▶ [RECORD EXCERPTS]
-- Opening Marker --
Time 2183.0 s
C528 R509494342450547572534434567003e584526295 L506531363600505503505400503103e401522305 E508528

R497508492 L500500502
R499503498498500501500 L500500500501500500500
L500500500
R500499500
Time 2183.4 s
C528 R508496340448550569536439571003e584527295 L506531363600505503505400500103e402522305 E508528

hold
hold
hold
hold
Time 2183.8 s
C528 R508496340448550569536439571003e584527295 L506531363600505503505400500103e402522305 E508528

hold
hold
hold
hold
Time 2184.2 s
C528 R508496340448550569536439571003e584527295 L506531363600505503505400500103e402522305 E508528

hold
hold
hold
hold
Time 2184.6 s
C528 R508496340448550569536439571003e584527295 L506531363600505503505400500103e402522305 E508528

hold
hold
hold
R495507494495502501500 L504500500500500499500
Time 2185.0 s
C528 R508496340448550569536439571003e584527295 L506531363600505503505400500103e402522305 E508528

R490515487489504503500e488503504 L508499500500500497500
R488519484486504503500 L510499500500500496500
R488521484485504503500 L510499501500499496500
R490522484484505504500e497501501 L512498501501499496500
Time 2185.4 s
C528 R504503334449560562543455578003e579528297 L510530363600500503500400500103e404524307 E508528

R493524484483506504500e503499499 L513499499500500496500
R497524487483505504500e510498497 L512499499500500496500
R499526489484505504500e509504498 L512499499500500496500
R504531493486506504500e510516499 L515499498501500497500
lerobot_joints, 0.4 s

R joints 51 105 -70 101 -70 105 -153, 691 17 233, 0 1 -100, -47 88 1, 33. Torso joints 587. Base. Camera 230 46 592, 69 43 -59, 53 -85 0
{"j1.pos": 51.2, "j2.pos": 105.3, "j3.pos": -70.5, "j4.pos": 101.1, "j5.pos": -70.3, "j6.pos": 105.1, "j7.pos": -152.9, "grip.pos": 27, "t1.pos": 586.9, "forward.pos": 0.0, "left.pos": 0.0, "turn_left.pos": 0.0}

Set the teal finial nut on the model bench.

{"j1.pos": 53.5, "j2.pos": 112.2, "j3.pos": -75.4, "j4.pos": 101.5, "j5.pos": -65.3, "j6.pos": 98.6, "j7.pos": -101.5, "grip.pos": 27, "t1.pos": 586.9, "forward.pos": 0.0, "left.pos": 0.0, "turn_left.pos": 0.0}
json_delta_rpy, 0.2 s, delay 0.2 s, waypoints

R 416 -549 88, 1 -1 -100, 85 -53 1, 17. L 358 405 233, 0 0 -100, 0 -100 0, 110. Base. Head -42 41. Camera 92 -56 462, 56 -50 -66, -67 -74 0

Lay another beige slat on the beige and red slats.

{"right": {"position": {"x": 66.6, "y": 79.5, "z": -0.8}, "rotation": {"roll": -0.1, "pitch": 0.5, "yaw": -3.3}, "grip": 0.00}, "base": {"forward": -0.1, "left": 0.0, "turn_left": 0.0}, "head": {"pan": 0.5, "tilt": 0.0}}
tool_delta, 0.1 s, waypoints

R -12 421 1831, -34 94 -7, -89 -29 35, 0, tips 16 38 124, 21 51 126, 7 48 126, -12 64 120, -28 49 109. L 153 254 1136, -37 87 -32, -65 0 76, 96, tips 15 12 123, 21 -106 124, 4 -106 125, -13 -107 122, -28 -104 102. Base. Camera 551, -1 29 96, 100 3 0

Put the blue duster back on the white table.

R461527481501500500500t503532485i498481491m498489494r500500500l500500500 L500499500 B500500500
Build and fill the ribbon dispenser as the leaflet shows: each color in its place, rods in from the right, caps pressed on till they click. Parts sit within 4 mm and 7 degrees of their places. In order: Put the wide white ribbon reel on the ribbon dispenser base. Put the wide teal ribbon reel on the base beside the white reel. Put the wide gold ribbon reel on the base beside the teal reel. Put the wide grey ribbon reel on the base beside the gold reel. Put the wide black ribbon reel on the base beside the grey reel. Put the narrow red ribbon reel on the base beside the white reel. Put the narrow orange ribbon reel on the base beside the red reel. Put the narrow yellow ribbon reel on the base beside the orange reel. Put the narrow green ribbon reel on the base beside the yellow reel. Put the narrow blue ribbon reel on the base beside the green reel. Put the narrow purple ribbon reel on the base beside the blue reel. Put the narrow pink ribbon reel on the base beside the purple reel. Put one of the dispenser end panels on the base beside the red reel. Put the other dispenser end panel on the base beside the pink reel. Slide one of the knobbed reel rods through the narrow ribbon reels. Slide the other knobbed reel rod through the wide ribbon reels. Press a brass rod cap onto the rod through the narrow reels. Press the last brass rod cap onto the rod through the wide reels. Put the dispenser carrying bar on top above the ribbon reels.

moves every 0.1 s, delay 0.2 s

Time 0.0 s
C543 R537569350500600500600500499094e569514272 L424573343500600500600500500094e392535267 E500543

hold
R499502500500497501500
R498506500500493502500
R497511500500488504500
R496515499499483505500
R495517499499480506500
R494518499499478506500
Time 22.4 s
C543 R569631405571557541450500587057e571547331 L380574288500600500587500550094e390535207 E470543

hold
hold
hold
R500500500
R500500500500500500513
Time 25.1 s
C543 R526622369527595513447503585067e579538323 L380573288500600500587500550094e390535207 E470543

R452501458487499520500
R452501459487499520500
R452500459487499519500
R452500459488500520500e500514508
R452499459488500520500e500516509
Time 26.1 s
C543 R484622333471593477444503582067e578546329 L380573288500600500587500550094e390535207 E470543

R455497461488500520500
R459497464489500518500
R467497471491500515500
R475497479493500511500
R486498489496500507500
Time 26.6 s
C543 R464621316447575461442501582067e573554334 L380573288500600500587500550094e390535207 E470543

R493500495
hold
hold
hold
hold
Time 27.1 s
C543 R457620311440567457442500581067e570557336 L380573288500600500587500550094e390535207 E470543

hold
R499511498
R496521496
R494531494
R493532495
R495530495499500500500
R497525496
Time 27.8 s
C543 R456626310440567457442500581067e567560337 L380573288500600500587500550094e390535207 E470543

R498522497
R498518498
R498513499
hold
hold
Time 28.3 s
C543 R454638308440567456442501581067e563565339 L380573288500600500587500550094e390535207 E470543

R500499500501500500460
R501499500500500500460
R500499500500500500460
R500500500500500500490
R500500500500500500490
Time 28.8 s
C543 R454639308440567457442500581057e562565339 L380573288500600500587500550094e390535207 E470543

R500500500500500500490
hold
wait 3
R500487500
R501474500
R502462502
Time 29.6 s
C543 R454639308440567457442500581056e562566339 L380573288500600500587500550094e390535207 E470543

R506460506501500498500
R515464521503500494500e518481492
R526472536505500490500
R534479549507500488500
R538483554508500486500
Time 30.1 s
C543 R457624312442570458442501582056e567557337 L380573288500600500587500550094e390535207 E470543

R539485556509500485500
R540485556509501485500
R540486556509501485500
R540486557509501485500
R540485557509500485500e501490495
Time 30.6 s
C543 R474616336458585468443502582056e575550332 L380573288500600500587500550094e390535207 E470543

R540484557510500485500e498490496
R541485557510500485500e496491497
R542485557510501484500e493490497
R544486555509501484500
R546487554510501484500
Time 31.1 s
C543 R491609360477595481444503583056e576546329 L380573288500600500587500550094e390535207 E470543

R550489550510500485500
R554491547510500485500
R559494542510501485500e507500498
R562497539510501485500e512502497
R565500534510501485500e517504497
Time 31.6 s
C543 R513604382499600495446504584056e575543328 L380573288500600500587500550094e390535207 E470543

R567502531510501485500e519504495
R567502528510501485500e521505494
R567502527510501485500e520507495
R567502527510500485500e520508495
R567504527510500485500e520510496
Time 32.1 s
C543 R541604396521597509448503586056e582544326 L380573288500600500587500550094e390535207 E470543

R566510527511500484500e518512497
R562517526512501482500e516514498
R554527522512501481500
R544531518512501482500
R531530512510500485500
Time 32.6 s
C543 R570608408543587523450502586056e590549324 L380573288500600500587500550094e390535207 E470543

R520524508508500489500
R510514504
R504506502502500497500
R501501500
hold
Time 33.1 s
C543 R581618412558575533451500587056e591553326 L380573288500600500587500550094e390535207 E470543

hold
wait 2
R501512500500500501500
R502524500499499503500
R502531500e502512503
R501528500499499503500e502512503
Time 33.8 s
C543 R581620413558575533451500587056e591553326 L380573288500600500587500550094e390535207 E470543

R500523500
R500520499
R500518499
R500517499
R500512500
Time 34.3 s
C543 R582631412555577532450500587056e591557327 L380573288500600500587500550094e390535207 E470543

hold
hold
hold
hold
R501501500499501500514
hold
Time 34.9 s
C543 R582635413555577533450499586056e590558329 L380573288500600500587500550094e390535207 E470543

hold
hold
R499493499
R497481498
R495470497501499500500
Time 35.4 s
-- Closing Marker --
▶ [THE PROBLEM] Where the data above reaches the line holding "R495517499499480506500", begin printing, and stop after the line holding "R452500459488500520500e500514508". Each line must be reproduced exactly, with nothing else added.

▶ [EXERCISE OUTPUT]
R495517499499480506500
R494518499499478506500
Time 22.4 s
C543 R569631405571557541450500587057e571547331 L380574288500600500587500550094e390535207 E470543

hold
hold
hold
R500500500
R500500500500500500513
Time 25.1 s
C543 R526622369527595513447503585067e579538323 L380573288500600500587500550094e390535207 E470543

R452501458487499520500
R452501459487499520500
R452500459487499519500
R452500459488500520500e500514508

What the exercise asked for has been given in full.